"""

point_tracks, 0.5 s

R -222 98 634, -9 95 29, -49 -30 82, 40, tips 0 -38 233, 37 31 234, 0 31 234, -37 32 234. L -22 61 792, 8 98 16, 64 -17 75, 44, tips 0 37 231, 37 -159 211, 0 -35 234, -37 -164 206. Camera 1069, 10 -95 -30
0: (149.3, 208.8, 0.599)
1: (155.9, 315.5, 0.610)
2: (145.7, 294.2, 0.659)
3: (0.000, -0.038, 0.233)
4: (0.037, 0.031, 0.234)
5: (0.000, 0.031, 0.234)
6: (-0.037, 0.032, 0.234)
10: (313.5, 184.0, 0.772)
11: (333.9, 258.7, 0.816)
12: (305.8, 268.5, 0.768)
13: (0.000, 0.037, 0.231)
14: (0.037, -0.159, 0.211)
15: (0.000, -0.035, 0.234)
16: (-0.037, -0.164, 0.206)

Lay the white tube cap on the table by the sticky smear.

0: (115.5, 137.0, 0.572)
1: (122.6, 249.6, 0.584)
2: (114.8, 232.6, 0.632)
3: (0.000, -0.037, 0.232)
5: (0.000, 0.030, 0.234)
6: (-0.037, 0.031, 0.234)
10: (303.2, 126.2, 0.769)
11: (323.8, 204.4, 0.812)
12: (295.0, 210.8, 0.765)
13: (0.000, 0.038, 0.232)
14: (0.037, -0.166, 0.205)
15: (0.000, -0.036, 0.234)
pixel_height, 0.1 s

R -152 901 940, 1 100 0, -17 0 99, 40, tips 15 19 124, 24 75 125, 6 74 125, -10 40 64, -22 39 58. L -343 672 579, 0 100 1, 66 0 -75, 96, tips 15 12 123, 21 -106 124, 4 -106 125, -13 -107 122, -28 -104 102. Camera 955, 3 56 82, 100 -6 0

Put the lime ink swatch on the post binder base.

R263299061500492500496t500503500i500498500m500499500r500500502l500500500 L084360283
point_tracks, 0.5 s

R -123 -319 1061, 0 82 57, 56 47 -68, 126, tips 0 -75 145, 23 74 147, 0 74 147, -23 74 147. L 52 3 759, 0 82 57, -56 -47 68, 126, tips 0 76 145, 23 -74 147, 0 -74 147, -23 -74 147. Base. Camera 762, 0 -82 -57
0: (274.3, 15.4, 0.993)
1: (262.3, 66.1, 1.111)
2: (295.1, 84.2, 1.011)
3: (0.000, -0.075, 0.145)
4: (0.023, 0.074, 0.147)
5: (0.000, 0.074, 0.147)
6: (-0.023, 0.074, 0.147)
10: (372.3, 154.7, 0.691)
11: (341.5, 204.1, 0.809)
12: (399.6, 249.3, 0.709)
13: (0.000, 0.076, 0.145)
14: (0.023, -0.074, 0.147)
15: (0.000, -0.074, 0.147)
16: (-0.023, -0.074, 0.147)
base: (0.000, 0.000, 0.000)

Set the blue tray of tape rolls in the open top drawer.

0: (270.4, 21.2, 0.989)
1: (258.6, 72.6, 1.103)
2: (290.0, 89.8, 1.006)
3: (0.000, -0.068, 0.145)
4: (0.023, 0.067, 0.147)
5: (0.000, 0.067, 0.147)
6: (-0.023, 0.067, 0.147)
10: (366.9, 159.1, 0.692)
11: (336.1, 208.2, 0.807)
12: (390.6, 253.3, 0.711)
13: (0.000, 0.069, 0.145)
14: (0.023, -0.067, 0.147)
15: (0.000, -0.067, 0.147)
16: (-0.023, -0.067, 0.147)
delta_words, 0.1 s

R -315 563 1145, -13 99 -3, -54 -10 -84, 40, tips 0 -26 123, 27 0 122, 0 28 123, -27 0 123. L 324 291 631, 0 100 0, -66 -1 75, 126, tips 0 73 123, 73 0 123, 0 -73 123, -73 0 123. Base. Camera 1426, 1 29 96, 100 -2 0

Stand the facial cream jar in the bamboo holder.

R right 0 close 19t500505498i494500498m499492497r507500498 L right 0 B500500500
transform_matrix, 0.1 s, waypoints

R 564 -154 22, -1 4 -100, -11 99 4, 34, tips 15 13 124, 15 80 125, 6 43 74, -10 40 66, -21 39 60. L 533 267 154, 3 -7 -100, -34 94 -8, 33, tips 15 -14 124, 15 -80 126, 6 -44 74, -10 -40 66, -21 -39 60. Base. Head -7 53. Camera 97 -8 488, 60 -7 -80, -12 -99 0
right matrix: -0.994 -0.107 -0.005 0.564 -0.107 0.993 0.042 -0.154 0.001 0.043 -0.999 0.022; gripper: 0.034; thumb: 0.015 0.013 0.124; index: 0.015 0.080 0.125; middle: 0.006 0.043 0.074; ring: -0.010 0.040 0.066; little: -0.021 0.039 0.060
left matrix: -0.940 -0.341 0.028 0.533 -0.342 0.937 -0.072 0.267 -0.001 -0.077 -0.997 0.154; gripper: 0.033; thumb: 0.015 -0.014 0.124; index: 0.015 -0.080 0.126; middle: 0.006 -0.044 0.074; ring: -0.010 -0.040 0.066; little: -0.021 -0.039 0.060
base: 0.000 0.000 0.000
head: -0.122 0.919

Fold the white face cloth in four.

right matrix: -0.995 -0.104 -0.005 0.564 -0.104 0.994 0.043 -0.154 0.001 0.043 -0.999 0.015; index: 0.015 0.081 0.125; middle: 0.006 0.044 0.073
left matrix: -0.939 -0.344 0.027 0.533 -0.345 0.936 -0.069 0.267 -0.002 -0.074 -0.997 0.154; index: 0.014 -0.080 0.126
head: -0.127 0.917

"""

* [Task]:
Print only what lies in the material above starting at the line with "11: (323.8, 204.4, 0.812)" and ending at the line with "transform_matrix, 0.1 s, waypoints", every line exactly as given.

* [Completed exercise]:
11: (323.8, 204.4, 0.812)
12: (295.0, 210.8, 0.765)
13: (0.000, 0.038, 0.232)
14: (0.037, -0.166, 0.205)
15: (0.000, -0.036, 0.234)
pixel_height, 0.1 s

R -152 901 940, 1 100 0, -17 0 99, 40, tips 15 19 124, 24 75 125, 6 74 125, -10 40 64, -22 39 58. L -343 672 579, 0 100 1, 66 0 -75, 96, tips 15 12 123, 21 -106 124, 4 -106 125, -13 -107 122, -28 -104 102. Camera 955, 3 56 82, 100 -6 0

Put the lime ink swatch on the post binder base.

R263299061500492500496t500503500i500498500m500499500r500500502l500500500 L084360283
point_tracks, 0.5 s

R -123 -319 1061, 0 82 57, 56 47 -68, 126, tips 0 -75 145, 23 74 147, 0 74 147, -23 74 147. L 52 3 759, 0 82 57, -56 -47 68, 126, tips 0 76 145, 23 -74 147, 0 -74 147, -23 -74 147. Base. Camera 762, 0 -82 -57
0: (274.3, 15.4, 0.993)
1: (262.3, 66.1, 1.111)
2: (295.1, 84.2, 1.011)
3: (0.000, -0.075, 0.145)
4: (0.023, 0.074, 0.147)
5: (0.000, 0.074, 0.147)
6: (-0.023, 0.074, 0.147)
10: (372.3, 154.7, 0.691)
11: (341.5, 204.1, 0.809)
12: (399.6, 249.3, 0.709)
13: (0.000, 0.076, 0.145)
14: (0.023, -0.074, 0.147)
15: (0.000, -0.074, 0.147)
16: (-0.023, -0.074, 0.147)
base: (0.000, 0.000, 0.000)

Set the blue tray of tape rolls in the open top drawer.

0: (270.4, 21.2, 0.989)
1: (258.6, 72.6, 1.103)
2: (290.0, 89.8, 1.006)
3: (0.000, -0.068, 0.145)
4: (0.023, 0.067, 0.147)
5: (0.000, 0.067, 0.147)
6: (-0.023, 0.067, 0.147)
10: (366.9, 159.1, 0.692)
11: (336.1, 208.2, 0.807)
12: (390.6, 253.3, 0.711)
13: (0.000, 0.069, 0.145)
14: (0.023, -0.067, 0.147)
15: (0.000, -0.067, 0.147)
16: (-0.023, -0.067, 0.147)
delta_words, 0.1 s

R -315 563 1145, -13 99 -3, -54 -10 -84, 40, tips 0 -26 123, 27 0 122, 0 28 123, -27 0 123. L 324 291 631, 0 100 0, -66 -1 75, 126, tips 0 73 123, 73 0 123, 0 -73 123, -73 0 123. Base. Camera 1426, 1 29 96, 100 -2 0

Stand the facial cream jar in the bamboo holder.

R right 0 close 19t500505498i494500498m499492497r507500498 L right 0 B500500500
transform_matrix, 0.1 s, waypoints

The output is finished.